Tatiana to run Century Homebuilders
Lawyers on both sides of the Pino family feud expressed relief over the settlement agreement.
“All of the disputes between the Pino family members have been amicably resolved,” Carlos Pino’s lawyer, Sergio Mendez, told the Miami Herald. “Carlos Pino looks forward to reconciling the family differences.”
Tatiana Pino’s lawyer, Glen Waldman, called the resolution a “very significant step.”
“We now have certainty that Tatiana Pino can continue to run Century Homebuilders Group,” Waldman said. “This also removes an impediment and creates a path to work with the curator to resolve other issues in the estate.”
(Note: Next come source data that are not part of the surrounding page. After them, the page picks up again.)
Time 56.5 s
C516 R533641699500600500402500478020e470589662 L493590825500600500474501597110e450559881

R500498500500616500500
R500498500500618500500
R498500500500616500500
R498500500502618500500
Ex-girlfriend still fighting over Pino’s assets
Among the various estate-related lawsuits: Tatiana Pino is fighting with her husband’s former girlfriend, who worked as a sales agent for Century Homebuilder’s Midtown Doral project, a complex of condos, a clubhouse and a restaurant. She’s also battling the development company’s former chief operating officer, who claims an equity stake in the firm.
Tatiana’s settlement with Carlos Pino and his family — negotiated through mediation led by Miami attorney Bruce Greer — followed another important step for her.
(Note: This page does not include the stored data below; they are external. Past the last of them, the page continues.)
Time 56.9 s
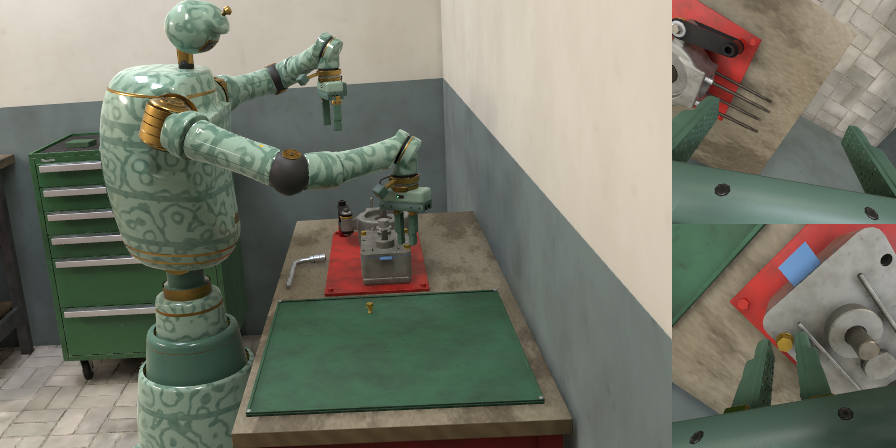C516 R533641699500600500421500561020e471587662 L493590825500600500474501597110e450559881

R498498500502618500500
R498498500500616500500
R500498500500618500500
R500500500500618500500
In mid-July, Tatiana fortified her position in the estate case when she reached a prior settlement agreement with her two grown daughters from her marriage with Pino as well as with the two adult children from Pino’s prior marriage, according to her probate lawyer, Waldman, and divorce attorney, Ray Rafool.
The settlement, approved by Judge Colodny, said Tatiana was entitled to full ownership of Century Homebuilders, the biggest of the couple’s marital assets, with two dozen residential developments across Florida.
READ MORE: With millions at stake, Sergio Pino’s wife reaches key settlement in estate case
The settlement also reinforced an operating agreement set up by Pino in 2013 when he founded Century Homebuilders and listed himself as owning half of the company and his wife the other half, the lawyers said. When he died last year, his ownership half automatically transferred to Tatiana under the terms of the agreement, they said.
She is listed as Century Homebuilder’s president, according to the company’s website. Her two daughters also work there.
In the months and days before Pino killed himself, he arranged to transfer his half ownership of Century Homebuilders to a newly created trust benefiting the company’s longtime chief operating officer, Pedro Hernandez, and a few other senior employees.
Pino carried out this change despite a Miami-Dade judge’s order in the couple’s long-running divorce case that prohibited him from disposing of their marital assets, according to her lawyers. Tatiana’s divorce petition, filed in 2022, was not finalized before Pino’s death last summer.